Myb and Ets related transcription factors are required for activity of the human lck type I promoter.

ABSTRACT

The lck gene, which encodes a lymphoid-specific Src family tyrosine kinase, is transcribed from two promoters that are differentially utilized during T cell development. We have shown previously that the human lck type I promoter, which is preferentially expressed in immature thymocytes, requires a binding site (-97 to -90) for the Ets family of transcription factors for its activity in Jurkat T leukemia cells. Three putative Myb binding sites (-86 to -82, -77 to -72 and -59 to -54) were analysed for their ability to activate the lck type I promoter. In vitro assays demonstrated specific binding of purified, bacterially expressed c-Myb DNA binding domain to the Myb (-59 to -54) site.
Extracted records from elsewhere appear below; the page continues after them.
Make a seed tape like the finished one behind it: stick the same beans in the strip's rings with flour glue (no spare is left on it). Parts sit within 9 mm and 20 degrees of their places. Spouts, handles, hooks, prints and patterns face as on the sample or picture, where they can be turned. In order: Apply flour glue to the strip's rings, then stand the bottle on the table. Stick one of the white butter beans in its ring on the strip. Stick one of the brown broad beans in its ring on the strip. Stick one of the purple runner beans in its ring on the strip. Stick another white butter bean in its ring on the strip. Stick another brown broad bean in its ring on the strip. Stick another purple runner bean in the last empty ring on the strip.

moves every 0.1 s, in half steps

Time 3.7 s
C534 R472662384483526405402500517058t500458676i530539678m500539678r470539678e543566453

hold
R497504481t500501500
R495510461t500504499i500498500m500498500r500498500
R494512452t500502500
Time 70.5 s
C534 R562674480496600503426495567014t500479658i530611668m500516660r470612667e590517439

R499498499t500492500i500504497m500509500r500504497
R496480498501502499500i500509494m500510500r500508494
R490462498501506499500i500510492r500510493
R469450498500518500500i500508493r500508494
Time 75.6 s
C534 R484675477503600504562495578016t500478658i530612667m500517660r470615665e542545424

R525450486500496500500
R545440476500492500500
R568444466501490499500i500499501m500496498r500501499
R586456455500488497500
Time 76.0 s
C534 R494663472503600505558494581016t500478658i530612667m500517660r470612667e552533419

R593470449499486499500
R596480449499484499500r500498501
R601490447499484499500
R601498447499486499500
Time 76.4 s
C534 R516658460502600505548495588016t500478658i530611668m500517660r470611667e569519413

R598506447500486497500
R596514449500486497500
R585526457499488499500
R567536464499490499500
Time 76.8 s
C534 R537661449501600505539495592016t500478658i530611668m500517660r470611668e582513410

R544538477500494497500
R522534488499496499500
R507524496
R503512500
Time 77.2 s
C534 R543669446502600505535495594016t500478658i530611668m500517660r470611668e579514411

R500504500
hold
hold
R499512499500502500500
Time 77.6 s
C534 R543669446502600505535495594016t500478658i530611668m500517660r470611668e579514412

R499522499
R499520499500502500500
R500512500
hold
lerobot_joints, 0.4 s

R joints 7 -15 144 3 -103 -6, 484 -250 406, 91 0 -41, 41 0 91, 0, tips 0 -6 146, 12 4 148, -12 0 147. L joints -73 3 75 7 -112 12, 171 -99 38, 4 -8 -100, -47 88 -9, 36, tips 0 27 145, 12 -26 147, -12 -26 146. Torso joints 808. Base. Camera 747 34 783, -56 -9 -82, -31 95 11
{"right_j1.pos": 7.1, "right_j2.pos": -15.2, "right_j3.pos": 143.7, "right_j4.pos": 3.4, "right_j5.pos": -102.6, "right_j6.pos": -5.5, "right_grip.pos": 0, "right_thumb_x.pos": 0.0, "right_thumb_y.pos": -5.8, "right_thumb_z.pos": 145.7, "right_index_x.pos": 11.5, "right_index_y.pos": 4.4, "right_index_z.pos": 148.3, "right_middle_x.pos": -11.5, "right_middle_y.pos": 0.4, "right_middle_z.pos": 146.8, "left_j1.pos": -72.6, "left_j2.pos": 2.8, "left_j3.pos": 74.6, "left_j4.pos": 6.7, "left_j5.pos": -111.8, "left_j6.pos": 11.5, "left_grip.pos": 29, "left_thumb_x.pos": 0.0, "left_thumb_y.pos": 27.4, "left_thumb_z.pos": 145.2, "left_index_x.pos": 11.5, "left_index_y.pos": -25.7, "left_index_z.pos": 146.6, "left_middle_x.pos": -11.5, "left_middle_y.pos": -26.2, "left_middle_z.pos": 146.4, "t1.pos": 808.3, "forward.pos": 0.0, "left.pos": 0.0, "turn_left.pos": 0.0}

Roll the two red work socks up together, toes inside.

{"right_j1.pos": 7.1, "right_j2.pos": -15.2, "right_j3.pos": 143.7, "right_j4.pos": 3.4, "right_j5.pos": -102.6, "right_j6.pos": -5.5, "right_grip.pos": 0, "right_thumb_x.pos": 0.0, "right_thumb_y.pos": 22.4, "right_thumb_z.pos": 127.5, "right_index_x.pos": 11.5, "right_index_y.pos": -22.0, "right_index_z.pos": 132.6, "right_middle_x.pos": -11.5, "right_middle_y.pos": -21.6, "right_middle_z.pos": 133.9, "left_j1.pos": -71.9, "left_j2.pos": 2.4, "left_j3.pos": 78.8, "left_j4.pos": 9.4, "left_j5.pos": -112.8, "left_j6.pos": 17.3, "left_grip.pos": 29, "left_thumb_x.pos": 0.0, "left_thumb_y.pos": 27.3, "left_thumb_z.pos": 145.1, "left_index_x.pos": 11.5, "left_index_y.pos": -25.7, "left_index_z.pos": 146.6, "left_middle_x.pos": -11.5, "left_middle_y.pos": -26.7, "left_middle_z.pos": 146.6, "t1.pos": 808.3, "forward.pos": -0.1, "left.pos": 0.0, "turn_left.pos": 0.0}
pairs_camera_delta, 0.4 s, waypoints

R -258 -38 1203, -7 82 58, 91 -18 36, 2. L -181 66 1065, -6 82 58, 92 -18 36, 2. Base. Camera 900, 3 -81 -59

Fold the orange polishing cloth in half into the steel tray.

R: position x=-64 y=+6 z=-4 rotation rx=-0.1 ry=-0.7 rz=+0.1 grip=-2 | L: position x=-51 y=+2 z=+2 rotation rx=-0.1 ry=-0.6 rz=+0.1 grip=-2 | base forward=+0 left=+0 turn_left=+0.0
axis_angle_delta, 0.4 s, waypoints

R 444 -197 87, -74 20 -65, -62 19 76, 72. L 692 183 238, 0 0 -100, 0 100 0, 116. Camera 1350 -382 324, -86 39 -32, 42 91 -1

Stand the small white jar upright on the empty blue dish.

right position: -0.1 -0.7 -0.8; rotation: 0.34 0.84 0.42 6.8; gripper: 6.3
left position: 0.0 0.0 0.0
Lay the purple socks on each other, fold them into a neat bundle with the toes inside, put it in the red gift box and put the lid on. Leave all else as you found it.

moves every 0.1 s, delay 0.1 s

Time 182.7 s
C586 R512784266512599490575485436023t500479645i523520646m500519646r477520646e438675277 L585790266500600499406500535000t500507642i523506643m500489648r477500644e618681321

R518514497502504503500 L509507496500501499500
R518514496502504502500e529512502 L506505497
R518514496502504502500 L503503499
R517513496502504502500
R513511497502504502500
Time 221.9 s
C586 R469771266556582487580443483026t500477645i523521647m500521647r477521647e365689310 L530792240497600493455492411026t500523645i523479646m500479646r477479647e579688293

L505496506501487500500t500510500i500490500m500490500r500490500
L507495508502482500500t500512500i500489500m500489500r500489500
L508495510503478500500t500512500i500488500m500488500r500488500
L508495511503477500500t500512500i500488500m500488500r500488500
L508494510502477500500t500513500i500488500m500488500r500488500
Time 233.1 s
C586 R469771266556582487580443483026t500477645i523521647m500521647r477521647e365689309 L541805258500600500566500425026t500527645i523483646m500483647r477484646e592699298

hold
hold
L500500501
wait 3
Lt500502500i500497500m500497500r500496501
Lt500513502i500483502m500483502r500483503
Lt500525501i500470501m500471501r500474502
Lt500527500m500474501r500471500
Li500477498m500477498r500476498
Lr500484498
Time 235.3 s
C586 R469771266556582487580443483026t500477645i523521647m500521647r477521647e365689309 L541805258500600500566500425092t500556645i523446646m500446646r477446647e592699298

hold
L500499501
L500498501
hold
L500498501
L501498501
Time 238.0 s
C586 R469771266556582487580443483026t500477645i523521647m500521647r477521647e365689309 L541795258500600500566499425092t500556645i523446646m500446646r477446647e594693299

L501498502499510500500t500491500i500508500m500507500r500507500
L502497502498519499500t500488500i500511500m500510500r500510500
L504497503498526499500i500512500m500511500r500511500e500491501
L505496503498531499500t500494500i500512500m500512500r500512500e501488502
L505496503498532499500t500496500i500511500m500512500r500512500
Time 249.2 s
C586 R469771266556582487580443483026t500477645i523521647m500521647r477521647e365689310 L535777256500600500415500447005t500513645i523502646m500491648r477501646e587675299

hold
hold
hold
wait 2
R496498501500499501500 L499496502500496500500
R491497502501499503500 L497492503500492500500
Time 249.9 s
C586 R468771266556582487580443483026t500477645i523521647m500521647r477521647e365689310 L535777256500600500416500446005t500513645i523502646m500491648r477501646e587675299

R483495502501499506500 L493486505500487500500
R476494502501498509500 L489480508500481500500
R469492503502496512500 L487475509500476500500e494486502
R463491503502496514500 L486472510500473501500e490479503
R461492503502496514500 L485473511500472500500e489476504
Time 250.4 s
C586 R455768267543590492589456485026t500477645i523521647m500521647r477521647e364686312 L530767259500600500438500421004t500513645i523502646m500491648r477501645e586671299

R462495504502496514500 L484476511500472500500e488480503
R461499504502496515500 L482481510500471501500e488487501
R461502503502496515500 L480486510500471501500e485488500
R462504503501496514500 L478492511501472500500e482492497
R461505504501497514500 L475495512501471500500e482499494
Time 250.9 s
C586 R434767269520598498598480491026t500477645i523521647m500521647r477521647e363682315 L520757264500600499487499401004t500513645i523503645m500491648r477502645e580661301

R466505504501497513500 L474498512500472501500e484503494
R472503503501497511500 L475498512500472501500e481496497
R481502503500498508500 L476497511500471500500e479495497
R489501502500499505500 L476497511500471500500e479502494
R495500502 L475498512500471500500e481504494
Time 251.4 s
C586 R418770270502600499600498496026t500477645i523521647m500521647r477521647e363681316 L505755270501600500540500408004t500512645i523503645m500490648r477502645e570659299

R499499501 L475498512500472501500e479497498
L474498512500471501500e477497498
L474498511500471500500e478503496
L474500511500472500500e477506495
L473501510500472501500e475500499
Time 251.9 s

Transient transfection assays using the site-directed mutants of the lck type I promoter in Jurkat cells revealed that mutation of the Myb (-59 to -54) site abolished transcriptional activity. In transiently transfected HeLa cells, the lck type I promoter was activated by co-transfection with a vector that expresses c-Myb. This c-Myb dependent activation required the presence of intact Myb and Ets binding sites, indicating that the expressed c-Myb functions with endogenous Ets related transcription factors to activate the lck type I promoter. This effect was further enhanced by co-transfection with vectors that express either Ets1 or Ets2. These results demonstrate that Myb and Ets related transcription factors synergistically activate the human lck type I promoter.